Data processing and analysis

Data processing and analysis are the key processes in metabolomics research, and the main steps of microbial metabolomics data preprocessing and analysis are shown in Fig. 4. Consistent with metabolomics, data processing and analysis are briefly introduced in this review. It is necessary to pre-process the original data to eliminate the interference factors. Data processing generally includes noise elimination, baseline correction, peak alignment, binning, peak identification, normalization, and data scaling (Li et al., 2018c; Liggi et al., 2018; Montenegro-Burke et al., 2017). At present, a large number of software can pre-process the original data obtained by MS into two-dimensional data tables, such as MZmine, XCMS, and METIDEA (Myers et al., 2017). Many instrument companies have developed their proprietary software, such as Marker Lynx (Waters), Progenesis QI (Waters), Mass Profiler (Agilent), MarkerView (Applied Biosystems/MDS SCIEX), and ThermoFisher Science (Marzouki et al., 2011; Tulipani et al., 2011). Table 1 shows the main microbial metabolomics data processing and analysis software/websites. The pre-processed data need multivariate statistical analysis and bioinformatics analysis, such as PCA, and partial least squares discriminant analysis, to obtain effective information, identify biomarkers, metabolic pathways, etc. (Li et al., 2018b). Metabolic pathway analysis is helpful to understand the interaction between metabolites and exploring gene expression data to complete functional genomics research.

Figure 4: The main steps of microbial metabolomics data preprocessing and analysis. The main data processing procedures include: data acquisition, data pre-processing, data and statistical analysis, and biological explanation.
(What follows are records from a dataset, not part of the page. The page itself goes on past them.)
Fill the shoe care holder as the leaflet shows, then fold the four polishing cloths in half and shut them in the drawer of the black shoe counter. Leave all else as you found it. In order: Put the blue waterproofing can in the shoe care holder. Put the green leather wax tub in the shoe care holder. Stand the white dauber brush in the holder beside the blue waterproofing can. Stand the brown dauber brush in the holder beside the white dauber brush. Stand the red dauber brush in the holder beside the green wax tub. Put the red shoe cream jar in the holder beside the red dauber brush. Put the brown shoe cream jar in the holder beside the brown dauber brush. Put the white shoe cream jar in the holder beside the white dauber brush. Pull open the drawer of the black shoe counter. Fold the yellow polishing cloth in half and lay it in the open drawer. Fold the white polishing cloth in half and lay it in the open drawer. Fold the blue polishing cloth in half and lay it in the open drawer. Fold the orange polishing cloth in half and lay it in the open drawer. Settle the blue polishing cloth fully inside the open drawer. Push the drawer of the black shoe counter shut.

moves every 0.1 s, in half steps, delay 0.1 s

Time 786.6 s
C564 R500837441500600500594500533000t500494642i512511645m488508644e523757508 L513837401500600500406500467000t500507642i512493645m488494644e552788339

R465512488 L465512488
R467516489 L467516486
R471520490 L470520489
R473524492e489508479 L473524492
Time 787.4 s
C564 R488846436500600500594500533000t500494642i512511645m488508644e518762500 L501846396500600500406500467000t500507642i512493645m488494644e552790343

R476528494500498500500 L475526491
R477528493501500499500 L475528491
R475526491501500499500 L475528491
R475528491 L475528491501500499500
However, microbial metabolomics still faces serious problems in signal processing and data analysis, which pose a great challenge in its research. To effectively eliminate the undesirable signal fluctuations introduced by environmental, instrumental, and biological factors, it is necessary to develop new methods for the optimization of metabolomics signaling systems and to tailor optimal data analysis strategies for different omics studies. In response to the above problems, some researchers have established a new method for metabolomics data processing based on machine learning and parallel computing for optimizing omics signal processing strategies (Fu et al., 2021). This method can quickly optimize the best-performing omics data processing flow based on the metabolomics raw data given by the user by scanning the existing massive signal processing flow on a large scale. This approach enables data processing for “time-series” and “multi-taxonomic” metabolomics problems common to the field of microbiology.
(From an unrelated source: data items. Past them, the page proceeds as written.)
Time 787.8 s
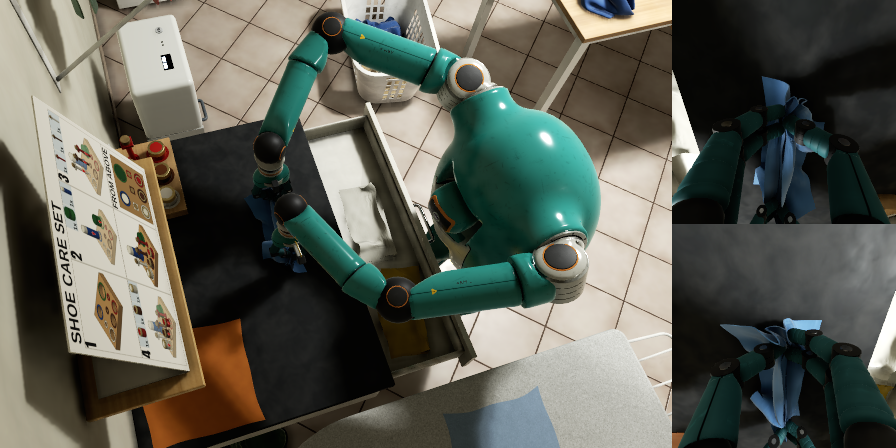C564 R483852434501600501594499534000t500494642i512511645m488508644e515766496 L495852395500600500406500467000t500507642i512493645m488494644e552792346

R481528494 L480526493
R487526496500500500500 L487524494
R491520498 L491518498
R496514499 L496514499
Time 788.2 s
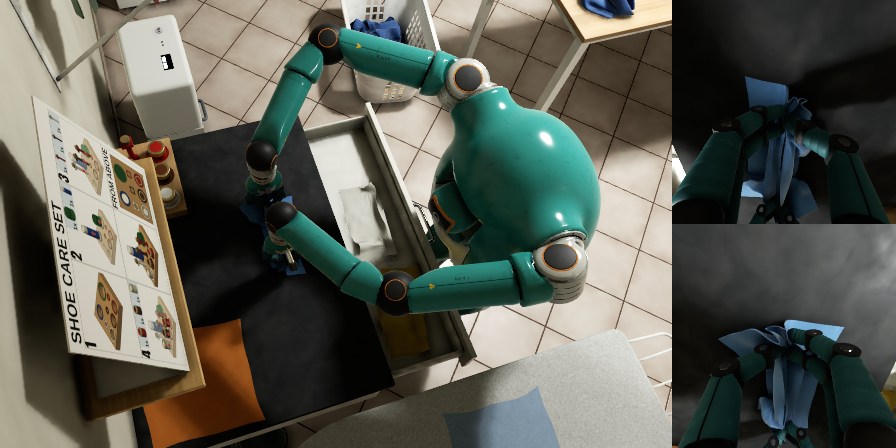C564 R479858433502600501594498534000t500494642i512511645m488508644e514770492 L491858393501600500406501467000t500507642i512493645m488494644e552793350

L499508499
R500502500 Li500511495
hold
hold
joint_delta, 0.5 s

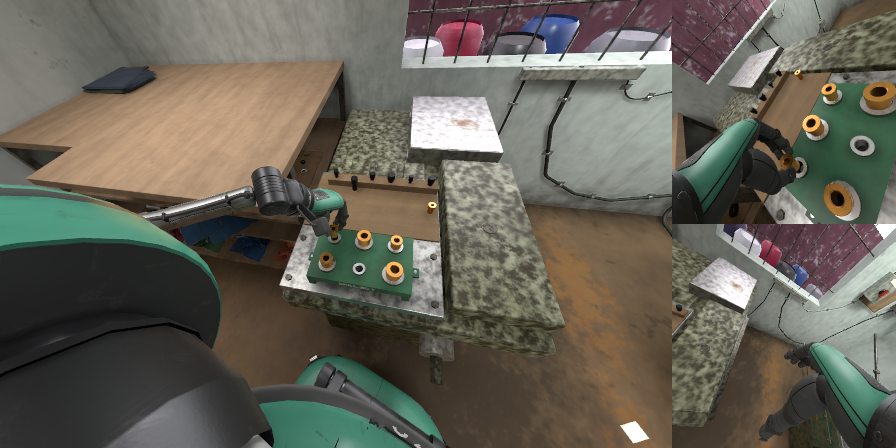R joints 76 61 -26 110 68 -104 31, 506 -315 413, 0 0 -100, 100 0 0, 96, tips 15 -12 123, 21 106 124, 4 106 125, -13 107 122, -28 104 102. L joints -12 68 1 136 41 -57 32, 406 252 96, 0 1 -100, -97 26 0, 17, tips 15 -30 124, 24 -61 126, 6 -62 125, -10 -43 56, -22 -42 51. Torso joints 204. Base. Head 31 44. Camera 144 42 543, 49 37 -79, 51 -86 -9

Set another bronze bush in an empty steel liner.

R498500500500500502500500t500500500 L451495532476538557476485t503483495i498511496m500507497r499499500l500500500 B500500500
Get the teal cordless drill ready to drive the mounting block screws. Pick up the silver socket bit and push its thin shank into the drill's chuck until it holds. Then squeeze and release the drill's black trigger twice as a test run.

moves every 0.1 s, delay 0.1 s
Applications of microbial metabolomics

Microbial metabolomics is a discipline that combines bioinformatics and systematic microbiology. It is not only helpful in exploring the relationship between species but also a reliable analytical tool for the study of microbial evolution and development dynamics. As shown in Fig. 5, this review first summarized the research progress and application of microbial metabolomics from two aspects, probiotics and pathogenic bacteria. Because probiotics and pathogenic bacteria do not exist independently most of the time, we reviewed the research on the coexistence of probiotics and pathogenic bacteria. The research is subdivided into important microbial research fields closely related to human health, and the research progress and application of microbial metabolomics in the human gut, oral cavity, food and, nutrition-related microorganisms were reviewed. The recent progress and application of microbial metabolomics are discussed herein.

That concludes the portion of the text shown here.